„Anyas Geist“ von Vera Brosgol: Guter Geist, böser Geist
Vera Brosgol erzählt in „Anyas Geist“ eine Dämonengeschichte mit Einfühlungsvermögen und viel schwarzem Humor. Ihre in den USA mehrfach ausgezeichnete Graphic Novel wurde jetzt für den Max-und-Moritz-Preis nominiert.
Die Schülerin Anya fühlt sich als Außenseiterin. Lange hat sie gebraucht, um als Tochter russischer Einwanderer in die Vereinigten Staaten ihren Akzent abzulegen. Angesichts ihrer fülligen Mutter, die gerne fette Käsekuchen backt, empfindet sie sich auch als zu pummelig. Ihre Schulfreunde, die zynische Siobhan und der streberhafte Dima, sind wie Anya russischstämmig.
Eines Tages, nachdem sie sich mit Siobhan gestritten und ihren Schwarm Sean beim Knutschen mit einer anderen erwischt hat, begibt sich Anya deprimiert auf den Heimweg – und stürzt in ein Erdloch.
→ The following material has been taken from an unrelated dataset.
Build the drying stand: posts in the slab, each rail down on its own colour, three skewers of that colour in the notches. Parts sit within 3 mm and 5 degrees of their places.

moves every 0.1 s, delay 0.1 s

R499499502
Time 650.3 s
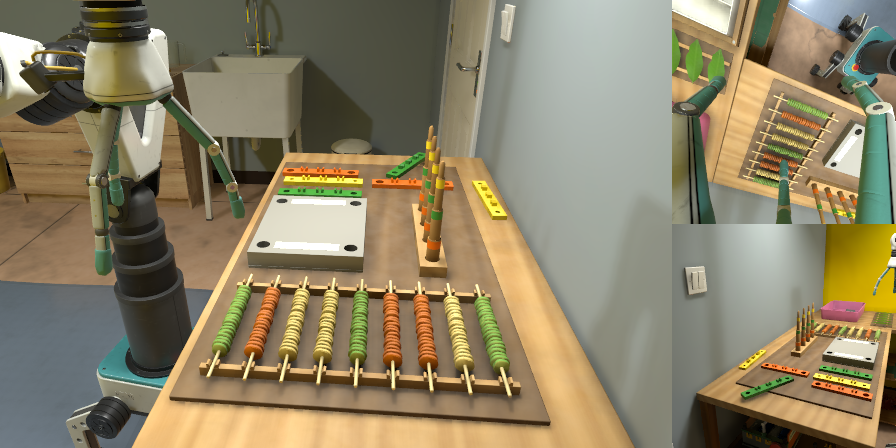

Zu ihrem Schrecken entdeckt sie darin ein menschliches Skelett und den dazugehörigen Geist. Seit 90 Jahren haust hier die kleine Emily Reilly, die in Anyas Alter starb.
Beim Max-und-Moritz-Publikumspreis kann man über das Buch abstimmen
Anya kann dem Erdloch entkommen, doch Emily wird sie nicht los. Fortan begleitet die neue, tote „Freundin“ sie, für andere unsichtbar, in die Schule und verhilft ihr zu besseren Noten. Auch berät Emily Anya, um besser an den geliebten Sean ranzukommen. Doch bald offenbaren sich die dunklen Seiten Emilys, die Details aus ihrer Vergangenheit verschwieg und immer mehr Besitz von Anyas Leben ergreift.
Die Zeichnerin dieser Geschichte, Vera Brosgol, ist wie ihre Heldin Amerikanerin mit russischen Wurzeln – 1984 in Moskau geboren, aufgewachsen in Portland, Oregon. Als ausgebildete Animatorin hat sie für Trickfilme wie „Coraline“ oder „ParaNorman“ als Storyboarderin gearbeitet. Nach einigen Webcomics hat sie 2011 mit „Anyas Geist“ ihre erste Graphic Novel vorgelegt, jetzt ist das Buch auf Deutsch bei Tokyopop erschienen. Sie überzeugt durch eine unspektakuläre, pointierte Erzählweise und gibt lebensnah das US-Highschool-Dasein aus der Sicht russischer Migranten wider.
Das Buch wurde in den USA mit jeweils einem Eisner- und einem Harvey-Award ausgezeichnet und jetzt auch für die wichtigste deutschsprachige Comicauszeichnung nominiert, den Max-und-Moritz-Preis, der im Juni beim Comicsalon Erlangen vergeben wird. Hier kann man über den Max-und-Moritz-Publikumspreis mit abstimmen.
Brosgols Zeichnungen sind klar und stilsicher, eigenwillig und leicht makaber. Die Charaktere werden mit viel Liebe gezeichnet, dabei dezent karikiert, mit bissigem Humor, der im Laufe des Buchs immer schwärzer wird. Geist Emily prägt den düsteren zweiten Teil des Buches. Der anfänglich gute Geist entwickelt sich nach und nach zum bedrohlichen Dämon, den Anya nie rief. Und zum Stalker, den man nur schwer wieder los wird. Die unheimlichen Flash-Backs in Emilys Vergangenheit sind in Silhouettentechnik bzw. Stummfilmästhetik gehalten und bilden grafische Höhepunkte der in schwarzweiße und blau-graue Töne gehaltenen Erzählung.
Vera Brosgol: Anyas Geist, Tokyopop, Übersetzung aus dem amerikanischen Englisch: Monja Reichert, 224 Seiten, 14,95 Euro, Leseprobe unter diesem Link.